É preciso coragem para escolher o Amor sobre o medo… – 1.ª parte

Neste meu recente percurso de começar a escrever, sem saber muito bem sobre o quê, estou a tentar estar atenta a eventuais sinais que me possam chegar, nas situações mais corriqueiras do quotidiano.

O post da semana passada, por exemplo, teve inspiração numa frase que li num livro e que me fez sentir logo aquele clique do: “é a partir daqui que vou dar continuidade ao que iniciei”.

Esta semana (estou a fazer por me comprometer a escrever um texto por semana), a inspiração veio-me da alteração da foto de capa do facebook e da mensagem que nela está contida: “It takes courage to choose LOVE over fear… Be courageous.”

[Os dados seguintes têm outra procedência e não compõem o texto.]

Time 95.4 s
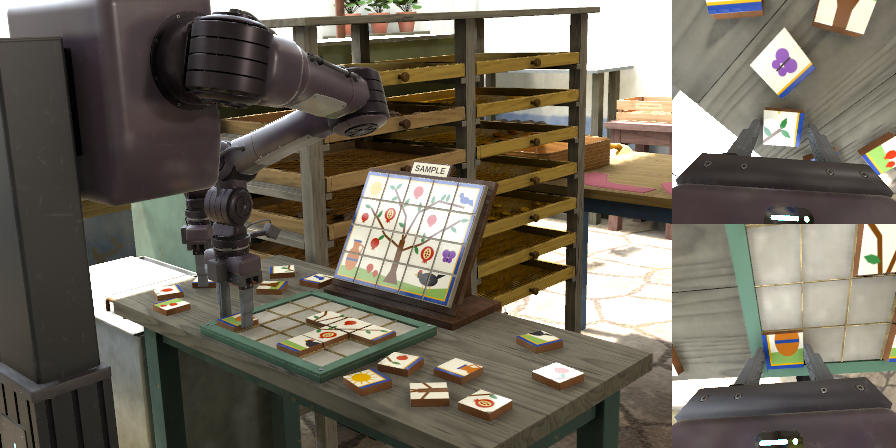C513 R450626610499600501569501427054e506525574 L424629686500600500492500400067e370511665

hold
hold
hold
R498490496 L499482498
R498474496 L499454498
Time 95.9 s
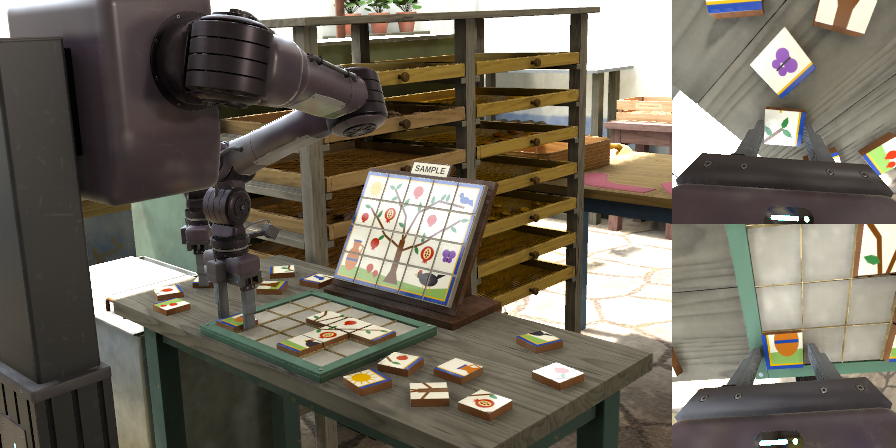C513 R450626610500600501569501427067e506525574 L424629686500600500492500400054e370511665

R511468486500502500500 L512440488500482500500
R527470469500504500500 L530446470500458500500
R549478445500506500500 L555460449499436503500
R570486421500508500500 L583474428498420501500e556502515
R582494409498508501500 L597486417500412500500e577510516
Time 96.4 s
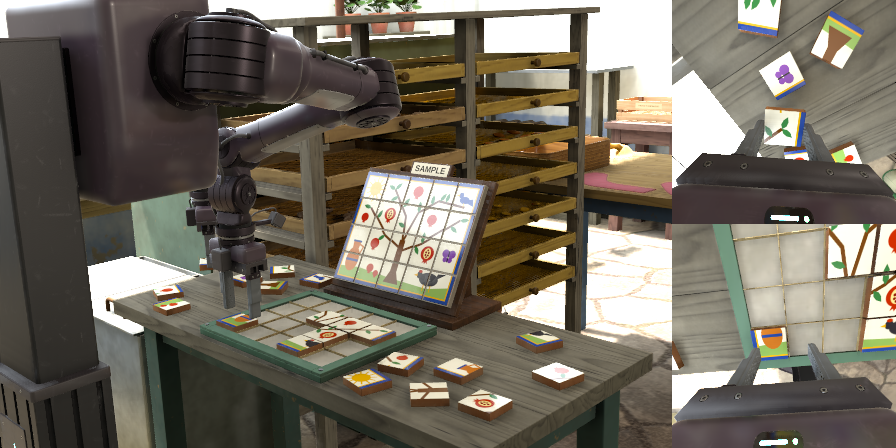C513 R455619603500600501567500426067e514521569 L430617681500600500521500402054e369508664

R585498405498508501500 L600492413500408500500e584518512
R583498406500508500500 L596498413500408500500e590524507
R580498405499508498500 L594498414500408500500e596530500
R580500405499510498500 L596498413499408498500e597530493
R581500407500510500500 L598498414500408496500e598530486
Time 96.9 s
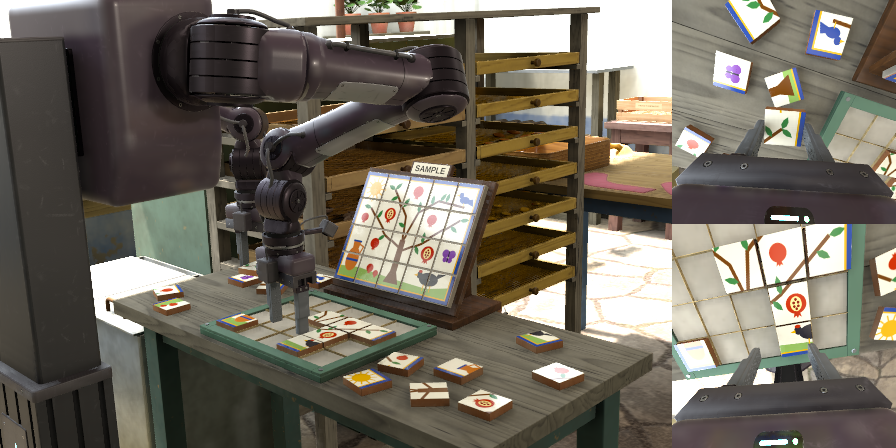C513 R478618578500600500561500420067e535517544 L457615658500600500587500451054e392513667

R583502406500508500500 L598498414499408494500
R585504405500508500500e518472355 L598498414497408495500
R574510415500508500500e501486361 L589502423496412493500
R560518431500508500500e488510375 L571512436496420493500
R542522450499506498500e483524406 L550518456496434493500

Confesso que tenho andado a dar espaço à voz da resistência, pois, para além de ainda me sentir uma novata nesta coisa da escrita acessível a um público, lembrei-me logo de um texto que eu já tinha iniciado há uns anos. E aqui a resistência levantou-se porquê? Porque tudo o que escrevi lá atrás retrata a pessoa, ou pelo menos uma parte dela, que fui. Não é mais quem eu sou, por muito que algumas semelhanças permaneçam no momento atual. Portanto, ir lá atrás e ter de olhar para partes de mim que poderão já não existir – mas que existiram – é quase equivalente a ter de fazer um mergulho interior… a olhar para dentro, o que, como todos sabemos, de forma mais ou menos consciente, é algo que custa sempre muito fazer.

Porém, por muito esforço que possamos investir em não realizar esse mergulho, ou tantos quantos forem necessários – o processo vai ficando mais fácil depois que se efetua o primeiro -, num determinado momento da nossa vida, lá teremos mesmo de avançar para ele. É a própria Vida que nos convida, constantemente, a que o façamos. A nós apenas compete estarmos atentos a esses convites. Numa fase inicial, eles costumam ser subtis, prudentes, delicados… meigos até. Tanto, que a nossa tendência é ignorá-los. Caso o continuemos a fazer, como a Vida é sábia, um dia, ela devolve-nos tudo o que lhe ignorámos e, está-se mesmo a ver, se a ignorámos com força, ela aprumar-se-á em se fazer notar com igual e notável dimensão.

Posto isto, como me lembrava que, na altura, tinha escrito um trecho nesse texto, que data de 2013, sobre o medo, do qual eu estava muito orgulhosa (do género: fui mesmo eu que escrevi isto?! Wow!!!), lá fiz por ter coragem de superar a parte do “muito do que escrevi pode já não me fazer sentido” e fui à procura dele.

Ao realizar uma leitura, algo na diagonal, pude constatar tudo o que tinha pensado antes: há partes com as quais já não me identifico e, aquele tal trecho, continua a deixar-me muito orgulhosa. =)

Acabo também de perceber que, ao contrário do que poderia ter sequer imaginado, este post vai ficar bem mais extenso. Por isso, creio que o vou repartir e esta será a 1.ª parte sobre a temática dessa escolha tão presente na nossa Vida: estar no caminho do medo ou no caminho do Amor.

Hoje, ao escolher ir lá atrás, olhar para o que já fui e acolher essas partes de mim, sem ter dado premissa à resistência para escondê-las, permiti-me escolher o caminho do Amor. E tu, que escolha fizeste hoje que sabes que te colocou nesse caminho?